[Oneiric-Topic] Server Boot
Preston Hagar
prestonh at gmail.com
Thu Mar 31 20:52:08 UTC 2011
On Wed, Mar 30, 2011 at 12:12 AM, Scott Kitterman <ubuntu at kitterman.com> wrote:
> There was a lot of discussion around improving the server boot experience
> before the UDS-M. A number of people expressed interest in seeing more useful
> diagnostic information during boot. Others expressed concerns with boot
> reliability on the more complex hardware typically found in servers.
>
> How are we doing on this? Personally, I can't remember the last time I
> rebooted a server and it wasn't via SSH and the hardware I use is the sort
> there were problems with. Are these still issues for the Ubuntu Server
> community?
>
> Scott K
>
Our servers are still either Lucid or Hardy, so forgive me if this has
been addressed in Meerkat. An issue we ran into when moving servers
to Lucid was the new (to me at least) nobootwait flag for fstab. This
bit us because we were migrating our "data" partition from one RAID
array to another. We thought we had everything setup correctly,
rebooted for one reason or another, and the server would not come up.

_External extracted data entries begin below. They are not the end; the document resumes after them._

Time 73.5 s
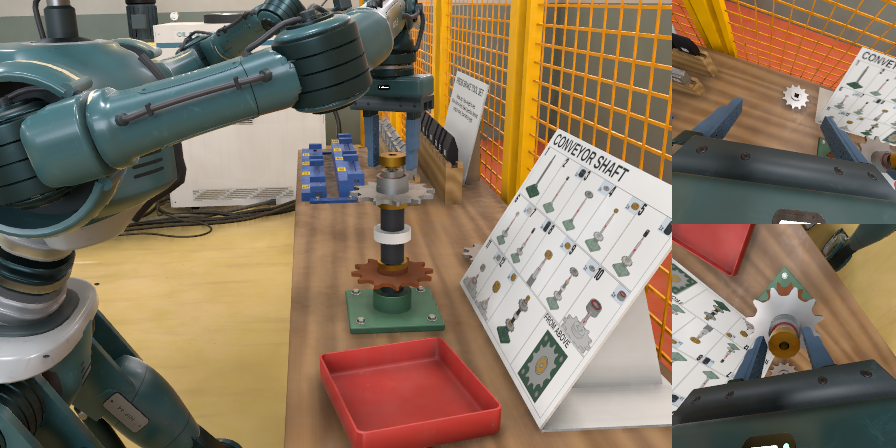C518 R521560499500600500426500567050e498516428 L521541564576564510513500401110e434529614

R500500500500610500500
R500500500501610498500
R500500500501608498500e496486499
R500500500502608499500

The bad thing is that our server was in a colo facility, not in our
office (like I'm sure a lot of them are). Long story short, we had
fat fingered the fstab entry for our data partition that we mount at
/var/data. The server was just sitting there waiting for someone to
hook up a monitor and press the s key so it would skip trying to mount
/var/data, and would boot the system so we could fix it. In the end,
we just paid our colo's "remote hands" fee and had them do it, but it
was annoying to have to pay them a fee just to push the s key so we
could fix our system.
Are there any plans/ideas to prevent that from happening? We have
since been sure to add the nobootwait option to our non-os related
partitions for safe keeping in the future, and I am sure it was
probably mentioned in the release notes somewhere, but it seems kind
of backwards to keep a commonly headless machine like a server from
booting, when it can, just because another (perhaps non essential)
partition isn't setup correctly. In the past, it would have booted up
and just not mounted the data partition.